Usage of EpiFinder Clinical Decision Support in the Assessment of Epilepsy
Authors: Erin Okazaki, Mayo Clinic Arizona; Joseph Sirven, Mayo Clinic Arizona; Amy Crepeau, Mayo Clinic Arizona; Katherine Noe, Mayo Clinic Arizona; Joseph Drazkowski, Mayo Clinic Arizona; Matthew Hoerth, Mayo Clinic Arizona; Robert Yao, EpiFinder Inc; Edgar Salinas, EpiFinder Inc; Lidia Csernak, EpiFinder Inc; and Neel Mehta, EpiFinder Inc
Content: Rationale: The diagnosis of epilepsy is at times elusive for both neurologists and non-neurologists, often resulting in delays of diagnosis and therapy. To address this diagnostic gap, we tested a novel clinical decision support tool, EpiFinder.  This application is designed specifically to take key words from a patient’s history and incorporate them into a heuristic algorithm that dynamically produces a list of differential diagnoses.  We evaluated the utility and accuracy of EpiFinder in providing an accurate diagnosis in an adult cohort. Methods: Patients were prospectively identified upon admission to the epilepsy monitoring unit (EMU) at Mayo Clinic Arizona.

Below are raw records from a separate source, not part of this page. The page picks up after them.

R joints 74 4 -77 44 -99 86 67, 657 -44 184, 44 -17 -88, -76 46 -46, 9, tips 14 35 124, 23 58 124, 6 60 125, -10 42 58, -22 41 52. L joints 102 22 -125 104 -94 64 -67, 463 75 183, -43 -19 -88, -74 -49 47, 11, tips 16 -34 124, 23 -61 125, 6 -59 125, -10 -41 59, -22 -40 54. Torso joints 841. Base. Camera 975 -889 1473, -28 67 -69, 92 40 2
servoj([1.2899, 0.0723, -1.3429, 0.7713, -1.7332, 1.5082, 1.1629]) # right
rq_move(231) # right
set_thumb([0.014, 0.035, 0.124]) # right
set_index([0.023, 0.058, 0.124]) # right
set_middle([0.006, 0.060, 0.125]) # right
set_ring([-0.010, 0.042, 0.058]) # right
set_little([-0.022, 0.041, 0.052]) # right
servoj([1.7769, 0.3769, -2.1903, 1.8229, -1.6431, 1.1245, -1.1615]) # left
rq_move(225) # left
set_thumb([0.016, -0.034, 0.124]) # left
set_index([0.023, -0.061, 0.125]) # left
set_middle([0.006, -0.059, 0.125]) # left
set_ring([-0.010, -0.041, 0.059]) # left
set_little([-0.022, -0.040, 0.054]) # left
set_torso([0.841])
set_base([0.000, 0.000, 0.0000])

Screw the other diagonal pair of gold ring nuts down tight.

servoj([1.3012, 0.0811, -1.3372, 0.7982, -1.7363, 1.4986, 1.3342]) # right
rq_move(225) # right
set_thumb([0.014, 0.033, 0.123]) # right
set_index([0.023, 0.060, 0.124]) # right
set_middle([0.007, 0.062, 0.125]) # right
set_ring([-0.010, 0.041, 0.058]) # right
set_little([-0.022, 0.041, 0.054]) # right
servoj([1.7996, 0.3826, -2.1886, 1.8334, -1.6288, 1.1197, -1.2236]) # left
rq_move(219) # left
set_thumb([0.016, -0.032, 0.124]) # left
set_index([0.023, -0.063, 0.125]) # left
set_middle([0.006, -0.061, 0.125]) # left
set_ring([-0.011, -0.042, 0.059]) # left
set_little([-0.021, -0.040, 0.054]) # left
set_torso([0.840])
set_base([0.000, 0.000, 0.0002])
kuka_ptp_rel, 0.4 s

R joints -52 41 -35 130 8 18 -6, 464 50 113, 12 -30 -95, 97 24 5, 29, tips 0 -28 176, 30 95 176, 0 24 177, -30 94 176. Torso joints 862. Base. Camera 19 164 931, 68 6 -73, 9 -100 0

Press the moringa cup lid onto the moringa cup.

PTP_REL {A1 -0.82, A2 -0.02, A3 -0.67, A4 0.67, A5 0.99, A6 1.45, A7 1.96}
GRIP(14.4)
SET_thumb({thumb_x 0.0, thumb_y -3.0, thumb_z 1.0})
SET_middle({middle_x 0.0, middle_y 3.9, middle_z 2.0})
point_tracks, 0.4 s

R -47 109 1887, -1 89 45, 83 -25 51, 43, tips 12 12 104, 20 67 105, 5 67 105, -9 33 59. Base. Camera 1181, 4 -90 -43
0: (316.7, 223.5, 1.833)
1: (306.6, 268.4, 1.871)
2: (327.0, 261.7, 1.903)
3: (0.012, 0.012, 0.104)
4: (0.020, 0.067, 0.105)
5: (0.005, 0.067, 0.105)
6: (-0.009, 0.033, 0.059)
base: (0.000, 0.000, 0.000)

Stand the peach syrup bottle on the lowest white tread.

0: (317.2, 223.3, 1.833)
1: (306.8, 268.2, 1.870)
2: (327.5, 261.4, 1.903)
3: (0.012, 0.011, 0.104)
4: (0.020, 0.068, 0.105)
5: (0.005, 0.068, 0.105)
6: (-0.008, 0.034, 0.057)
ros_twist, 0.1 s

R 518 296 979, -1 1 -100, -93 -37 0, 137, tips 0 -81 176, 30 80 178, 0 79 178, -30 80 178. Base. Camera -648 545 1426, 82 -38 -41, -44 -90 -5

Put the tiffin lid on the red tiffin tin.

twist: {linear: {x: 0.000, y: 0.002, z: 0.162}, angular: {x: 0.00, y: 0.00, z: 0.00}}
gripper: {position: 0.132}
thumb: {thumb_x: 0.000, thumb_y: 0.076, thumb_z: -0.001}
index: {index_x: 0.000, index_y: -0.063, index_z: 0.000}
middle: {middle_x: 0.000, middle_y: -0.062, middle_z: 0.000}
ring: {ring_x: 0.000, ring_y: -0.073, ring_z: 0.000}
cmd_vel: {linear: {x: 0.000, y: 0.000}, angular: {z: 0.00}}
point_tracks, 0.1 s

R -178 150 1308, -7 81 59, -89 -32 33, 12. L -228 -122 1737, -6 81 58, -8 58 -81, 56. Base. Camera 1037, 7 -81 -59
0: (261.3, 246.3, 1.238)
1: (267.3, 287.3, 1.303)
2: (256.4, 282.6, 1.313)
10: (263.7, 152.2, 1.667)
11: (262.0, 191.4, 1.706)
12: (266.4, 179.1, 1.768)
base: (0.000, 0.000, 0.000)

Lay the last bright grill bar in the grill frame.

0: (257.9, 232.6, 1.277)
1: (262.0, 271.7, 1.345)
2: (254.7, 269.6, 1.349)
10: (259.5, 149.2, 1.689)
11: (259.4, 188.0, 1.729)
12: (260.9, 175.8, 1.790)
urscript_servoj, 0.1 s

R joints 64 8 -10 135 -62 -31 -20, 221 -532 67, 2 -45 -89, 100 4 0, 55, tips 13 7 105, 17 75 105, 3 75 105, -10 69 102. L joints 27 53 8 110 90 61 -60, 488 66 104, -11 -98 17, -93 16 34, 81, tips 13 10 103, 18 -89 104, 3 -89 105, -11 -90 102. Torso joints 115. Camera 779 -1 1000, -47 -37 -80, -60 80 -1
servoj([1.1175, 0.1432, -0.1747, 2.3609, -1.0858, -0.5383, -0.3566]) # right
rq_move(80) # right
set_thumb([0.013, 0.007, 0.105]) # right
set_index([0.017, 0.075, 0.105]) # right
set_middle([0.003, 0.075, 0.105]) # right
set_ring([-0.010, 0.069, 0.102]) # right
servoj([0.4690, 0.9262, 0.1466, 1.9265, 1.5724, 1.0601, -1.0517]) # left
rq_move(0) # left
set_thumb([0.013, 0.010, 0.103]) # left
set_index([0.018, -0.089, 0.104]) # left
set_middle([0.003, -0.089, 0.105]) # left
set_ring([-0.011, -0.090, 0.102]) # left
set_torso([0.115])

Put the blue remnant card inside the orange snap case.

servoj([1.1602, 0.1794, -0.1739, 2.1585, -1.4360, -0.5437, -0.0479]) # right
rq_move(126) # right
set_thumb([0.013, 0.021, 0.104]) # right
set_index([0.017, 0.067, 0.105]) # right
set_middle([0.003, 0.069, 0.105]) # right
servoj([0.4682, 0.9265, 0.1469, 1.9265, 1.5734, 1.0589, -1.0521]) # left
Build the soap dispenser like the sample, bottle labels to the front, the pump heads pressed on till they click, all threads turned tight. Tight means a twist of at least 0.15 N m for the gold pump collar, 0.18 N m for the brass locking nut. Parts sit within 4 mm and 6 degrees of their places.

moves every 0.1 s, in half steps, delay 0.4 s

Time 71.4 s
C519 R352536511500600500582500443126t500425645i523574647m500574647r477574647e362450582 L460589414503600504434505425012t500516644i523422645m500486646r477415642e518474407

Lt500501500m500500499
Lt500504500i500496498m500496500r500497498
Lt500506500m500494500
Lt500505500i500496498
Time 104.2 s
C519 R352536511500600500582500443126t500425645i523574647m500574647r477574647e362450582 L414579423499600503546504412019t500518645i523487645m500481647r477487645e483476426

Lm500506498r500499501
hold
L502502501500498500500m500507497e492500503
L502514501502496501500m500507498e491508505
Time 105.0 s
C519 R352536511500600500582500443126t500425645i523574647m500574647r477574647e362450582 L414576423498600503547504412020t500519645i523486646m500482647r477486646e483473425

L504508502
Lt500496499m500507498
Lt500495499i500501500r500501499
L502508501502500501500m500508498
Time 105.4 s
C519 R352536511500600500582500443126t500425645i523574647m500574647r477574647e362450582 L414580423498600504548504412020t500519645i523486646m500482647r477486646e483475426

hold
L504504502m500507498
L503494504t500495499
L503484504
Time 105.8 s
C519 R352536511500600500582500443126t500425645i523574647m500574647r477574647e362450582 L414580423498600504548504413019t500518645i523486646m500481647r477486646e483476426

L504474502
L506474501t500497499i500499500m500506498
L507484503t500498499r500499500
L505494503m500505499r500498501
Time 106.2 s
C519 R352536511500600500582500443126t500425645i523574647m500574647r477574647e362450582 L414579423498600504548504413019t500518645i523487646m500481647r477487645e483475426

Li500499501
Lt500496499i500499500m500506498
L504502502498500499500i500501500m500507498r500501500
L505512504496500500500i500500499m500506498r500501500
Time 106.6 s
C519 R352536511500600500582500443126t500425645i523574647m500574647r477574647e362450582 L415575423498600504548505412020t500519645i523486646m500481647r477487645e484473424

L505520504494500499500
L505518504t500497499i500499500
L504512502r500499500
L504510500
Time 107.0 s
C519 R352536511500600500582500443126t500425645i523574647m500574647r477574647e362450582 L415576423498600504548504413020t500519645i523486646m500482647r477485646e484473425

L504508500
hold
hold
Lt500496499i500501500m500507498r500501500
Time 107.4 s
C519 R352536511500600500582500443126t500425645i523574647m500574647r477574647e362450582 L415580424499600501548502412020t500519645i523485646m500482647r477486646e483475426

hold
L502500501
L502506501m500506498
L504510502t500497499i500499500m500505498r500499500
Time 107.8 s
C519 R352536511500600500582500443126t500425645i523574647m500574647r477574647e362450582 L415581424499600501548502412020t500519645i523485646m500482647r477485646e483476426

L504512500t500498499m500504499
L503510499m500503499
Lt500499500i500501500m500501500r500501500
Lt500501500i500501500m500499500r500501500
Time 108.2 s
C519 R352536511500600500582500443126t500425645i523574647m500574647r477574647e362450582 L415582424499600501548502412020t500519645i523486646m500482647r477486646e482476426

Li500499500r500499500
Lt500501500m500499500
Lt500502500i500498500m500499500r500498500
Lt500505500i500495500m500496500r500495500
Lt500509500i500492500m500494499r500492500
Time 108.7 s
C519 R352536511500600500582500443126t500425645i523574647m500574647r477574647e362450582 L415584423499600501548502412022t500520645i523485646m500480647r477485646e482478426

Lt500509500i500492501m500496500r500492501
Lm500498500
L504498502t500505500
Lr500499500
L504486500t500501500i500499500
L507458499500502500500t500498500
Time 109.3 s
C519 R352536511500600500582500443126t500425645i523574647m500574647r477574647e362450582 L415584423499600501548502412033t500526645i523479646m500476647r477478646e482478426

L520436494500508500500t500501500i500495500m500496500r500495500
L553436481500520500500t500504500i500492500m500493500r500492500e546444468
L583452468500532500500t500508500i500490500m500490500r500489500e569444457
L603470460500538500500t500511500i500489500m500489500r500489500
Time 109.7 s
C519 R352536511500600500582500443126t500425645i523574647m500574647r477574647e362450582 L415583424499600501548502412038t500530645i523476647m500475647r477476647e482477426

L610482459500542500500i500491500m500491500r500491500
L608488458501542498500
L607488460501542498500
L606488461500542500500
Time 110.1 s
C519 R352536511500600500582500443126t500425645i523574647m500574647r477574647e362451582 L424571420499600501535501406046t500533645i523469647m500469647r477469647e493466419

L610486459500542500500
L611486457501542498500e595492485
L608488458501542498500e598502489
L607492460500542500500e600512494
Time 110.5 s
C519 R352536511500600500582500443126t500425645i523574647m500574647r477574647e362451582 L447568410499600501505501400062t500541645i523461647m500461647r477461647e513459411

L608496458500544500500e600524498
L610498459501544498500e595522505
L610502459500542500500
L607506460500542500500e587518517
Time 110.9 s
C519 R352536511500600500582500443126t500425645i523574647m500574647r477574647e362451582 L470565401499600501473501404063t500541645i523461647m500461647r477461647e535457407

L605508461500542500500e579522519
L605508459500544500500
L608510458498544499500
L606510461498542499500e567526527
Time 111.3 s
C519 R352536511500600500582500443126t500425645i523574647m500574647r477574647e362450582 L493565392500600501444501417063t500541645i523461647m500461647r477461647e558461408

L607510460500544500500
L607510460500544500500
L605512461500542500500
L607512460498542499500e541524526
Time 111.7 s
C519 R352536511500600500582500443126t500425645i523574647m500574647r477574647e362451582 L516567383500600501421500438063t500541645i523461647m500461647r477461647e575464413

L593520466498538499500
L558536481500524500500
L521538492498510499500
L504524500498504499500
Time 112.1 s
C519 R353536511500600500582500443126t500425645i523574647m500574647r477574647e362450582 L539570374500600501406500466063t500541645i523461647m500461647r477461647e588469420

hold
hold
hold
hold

A series of 50 consecutive adults admitted for spell classification consented participation and were asked to describe their events in detail.  The terms and phrases used by the patients were input into the EpiFinder application. If the algorithm predicted epilepsy, it generated a relevant differential of epilepsy syndromes.  If the algorithm did not identify an epilepsy syndrome based on the entered descriptors, it would indicate that the information provided was insufficient.  The EpiFinder-generated results were then compared to the diagnosis that resulted from the patient’s EMU stay.  Results were considered positive if the EpiFinder application produced a differential diagnosis consistent with a focal or generalized epilepsy syndrome. Results: A total of 50 patients admitted to the EMU for scalp EEG monitoring over a five month period from January through May 2017 were included. During that time, 26 patients were diagnosed with a seizure disorder, 22 patients were given a diagnosis of non-epileptic spells, and two patients were found to have a parasomnia.  The algorithm correctly predicted a diagnosis of epilepsy versus non-seizure etiology in 43 patients or 86% of the time with sensitivity of 89.5% (95% CI 77.3-96.5) and specificity of 87.5% (95% CI 67.6-97.3).   Conclusions: EpiFinder is a clinical decision support tool that can be used by providers to help identify epilepsy in the adult population. Though further testing by non-epilepsy trained providers will be required, this promising resource may accurately streamline an epilepsy diagnosis.   Funding: No funding was received in support of this abstract.